The Institute of Early American History and Culture

Download The Institute of Early American History and Culture PDF Online Free

Author :
Publisher :
ISBN 13 :
Total Pages : 20 pages
Book Rating : 4.:/5 (977 download)

DOWNLOAD NOW!


Book Synopsis The Institute of Early American History and Culture by : Institute of Early American History and Culture (Williamsburg, Va.)

Download or read book The Institute of Early American History and Culture written by Institute of Early American History and Culture (Williamsburg, Va.) and published by . This book was released on 1947 with total page 20 pages. Available in PDF, EPUB and Kindle. Book excerpt:

Institute of early American history and culture

Download Institute of early American history and culture PDF Online Free

Author :
Publisher :
ISBN 13 :
Total Pages : 0 pages
Book Rating : 4.:/5 (14 download)

DOWNLOAD NOW!


Book Synopsis Institute of early American history and culture by :

Download or read book Institute of early American history and culture written by and published by . This book was released on with total page 0 pages. Available in PDF, EPUB and Kindle. Book excerpt:

The Many Legalities of Early America

Download The Many Legalities of Early America PDF Online Free

Author :
Publisher : Omohundro Institute and Unc Press
ISBN 13 :
Total Pages : 518 pages
Book Rating : 4.3/5 (91 download)

DOWNLOAD NOW!


Book Synopsis The Many Legalities of Early America by : Christopher L. Tomlins

Download or read book The Many Legalities of Early America written by Christopher L. Tomlins and published by Omohundro Institute and Unc Press. This book was released on 2001 with total page 518 pages. Available in PDF, EPUB and Kindle. Book excerpt: Seventeen essays use the concept of "legality" to explore ways in which early Americans ordered their relationships as individuals, groups, classes, communities, and states. Addressing issues of gender, ethnicity, family, patriarchy, culture, and dependence, contributors explore the transatlantic context of early American law, the negotiation between European and indigenous cultures, and the transformation of many legalities to a uniform legal culture.

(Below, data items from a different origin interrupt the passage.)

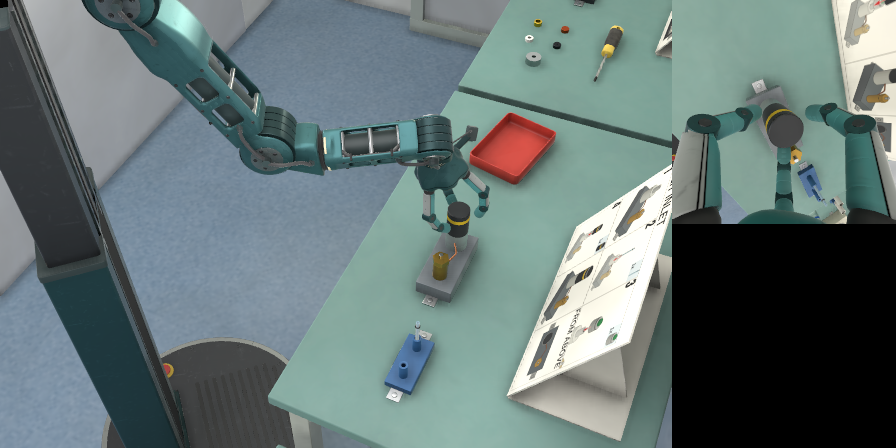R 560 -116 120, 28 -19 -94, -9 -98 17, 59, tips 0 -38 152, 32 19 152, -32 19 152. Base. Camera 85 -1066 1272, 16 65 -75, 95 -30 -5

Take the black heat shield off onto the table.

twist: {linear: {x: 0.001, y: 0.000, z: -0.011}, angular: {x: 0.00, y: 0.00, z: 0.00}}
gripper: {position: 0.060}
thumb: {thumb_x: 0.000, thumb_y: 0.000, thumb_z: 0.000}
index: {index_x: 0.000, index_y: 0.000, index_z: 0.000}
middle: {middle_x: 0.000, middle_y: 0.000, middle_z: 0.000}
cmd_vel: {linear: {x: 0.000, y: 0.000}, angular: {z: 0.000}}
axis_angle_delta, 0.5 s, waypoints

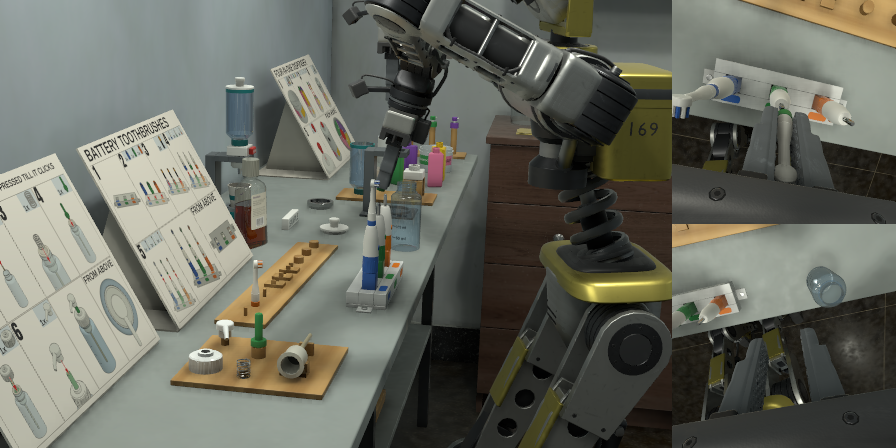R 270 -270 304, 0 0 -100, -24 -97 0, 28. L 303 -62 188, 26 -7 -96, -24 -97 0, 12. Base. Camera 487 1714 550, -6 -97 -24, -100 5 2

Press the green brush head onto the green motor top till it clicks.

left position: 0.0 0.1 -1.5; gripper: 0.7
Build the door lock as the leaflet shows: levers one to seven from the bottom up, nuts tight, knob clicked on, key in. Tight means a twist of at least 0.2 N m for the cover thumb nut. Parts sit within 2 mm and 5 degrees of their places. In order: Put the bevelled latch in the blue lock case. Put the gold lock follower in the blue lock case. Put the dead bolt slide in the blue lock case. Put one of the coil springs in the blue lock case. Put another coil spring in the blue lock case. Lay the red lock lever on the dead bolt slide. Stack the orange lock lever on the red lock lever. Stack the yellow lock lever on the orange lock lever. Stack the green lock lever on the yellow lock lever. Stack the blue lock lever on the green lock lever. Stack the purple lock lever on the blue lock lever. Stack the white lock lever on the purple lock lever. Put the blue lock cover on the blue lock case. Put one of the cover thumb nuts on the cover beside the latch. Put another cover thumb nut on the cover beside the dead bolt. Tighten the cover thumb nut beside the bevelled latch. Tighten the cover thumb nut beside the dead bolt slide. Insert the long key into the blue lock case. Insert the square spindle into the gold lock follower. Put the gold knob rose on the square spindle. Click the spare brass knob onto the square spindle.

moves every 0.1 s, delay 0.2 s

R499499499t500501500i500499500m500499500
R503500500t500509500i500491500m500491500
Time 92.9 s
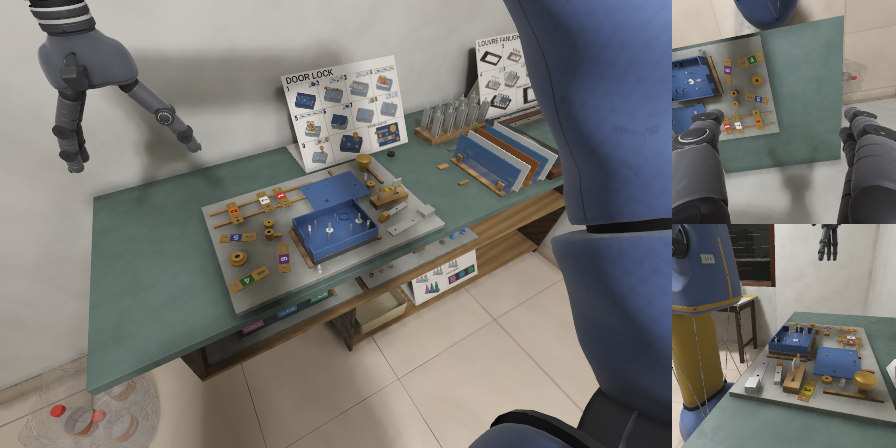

Publications of the Institute of Early American History & Culture

Download Publications of the Institute of Early American History & Culture PDF Online Free

Author :
Publisher :
ISBN 13 :
Total Pages : 15 pages
Book Rating : 4.:/5 (958 download)

DOWNLOAD NOW!


Book Synopsis Publications of the Institute of Early American History & Culture by : Institute of Early American History and Culture (Williamsburg, Va.)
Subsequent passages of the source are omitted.